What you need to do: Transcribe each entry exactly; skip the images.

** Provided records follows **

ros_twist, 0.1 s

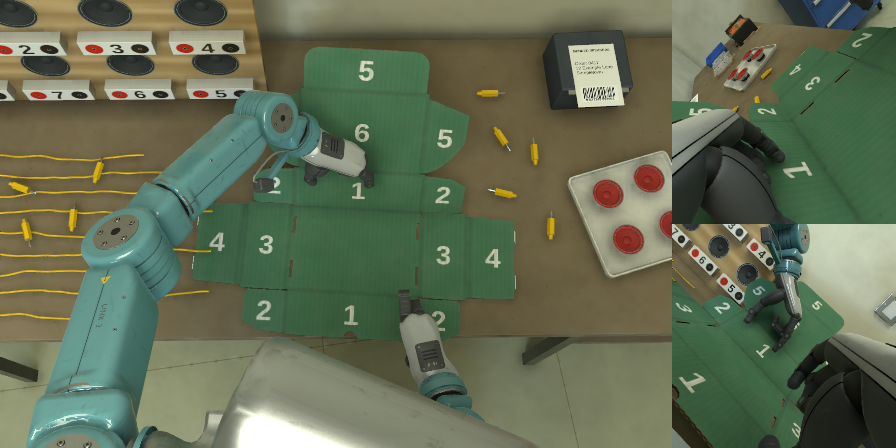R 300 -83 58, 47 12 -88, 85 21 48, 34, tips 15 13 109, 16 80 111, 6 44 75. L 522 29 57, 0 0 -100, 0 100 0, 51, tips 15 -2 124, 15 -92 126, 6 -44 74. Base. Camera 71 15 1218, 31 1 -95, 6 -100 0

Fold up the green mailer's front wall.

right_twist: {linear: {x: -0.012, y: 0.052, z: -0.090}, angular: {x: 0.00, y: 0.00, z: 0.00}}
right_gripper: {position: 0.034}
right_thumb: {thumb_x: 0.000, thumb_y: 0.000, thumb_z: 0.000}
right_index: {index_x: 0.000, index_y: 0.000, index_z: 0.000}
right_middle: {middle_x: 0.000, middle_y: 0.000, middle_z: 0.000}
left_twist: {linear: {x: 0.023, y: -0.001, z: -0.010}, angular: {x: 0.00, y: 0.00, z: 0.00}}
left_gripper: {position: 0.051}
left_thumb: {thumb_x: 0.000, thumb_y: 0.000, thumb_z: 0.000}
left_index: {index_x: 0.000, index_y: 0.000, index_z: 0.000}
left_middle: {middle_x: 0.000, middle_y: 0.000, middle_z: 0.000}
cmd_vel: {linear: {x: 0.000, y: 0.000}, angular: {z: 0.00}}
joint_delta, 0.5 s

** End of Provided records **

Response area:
ros_twist, 0.1 s

R 300 -83 58, 47 12 -88, 85 21 48, 34, tips 15 13 109, 16 80 111, 6 44 75. L 522 29 57, 0 0 -100, 0 100 0, 51, tips 15 -2 124, 15 -92 126, 6 -44 74. Base. Camera 71 15 1218, 31 1 -95, 6 -100 0

Fold up the green mailer's front wall.

right_twist: {linear: {x: -0.012, y: 0.052, z: -0.090}, angular: {x: 0.00, y: 0.00, z: 0.00}}
right_gripper: {position: 0.034}
right_thumb: {thumb_x: 0.000, thumb_y: 0.000, thumb_z: 0.000}
right_index: {index_x: 0.000, index_y: 0.000, index_z: 0.000}
right_middle: {middle_x: 0.000, middle_y: 0.000, middle_z: 0.000}
left_twist: {linear: {x: 0.023, y: -0.001, z: -0.010}, angular: {x: 0.00, y: 0.00, z: 0.00}}
left_gripper: {position: 0.051}
left_thumb: {thumb_x: 0.000, thumb_y: 0.000, thumb_z: 0.000}
left_index: {index_x: 0.000, index_y: 0.000, index_z: 0.000}
left_middle: {middle_x: 0.000, middle_y: 0.000, middle_z: 0.000}
cmd_vel: {linear: {x: 0.000, y: 0.000}, angular: {z: 0.00}}
joint_delta, 0.5 s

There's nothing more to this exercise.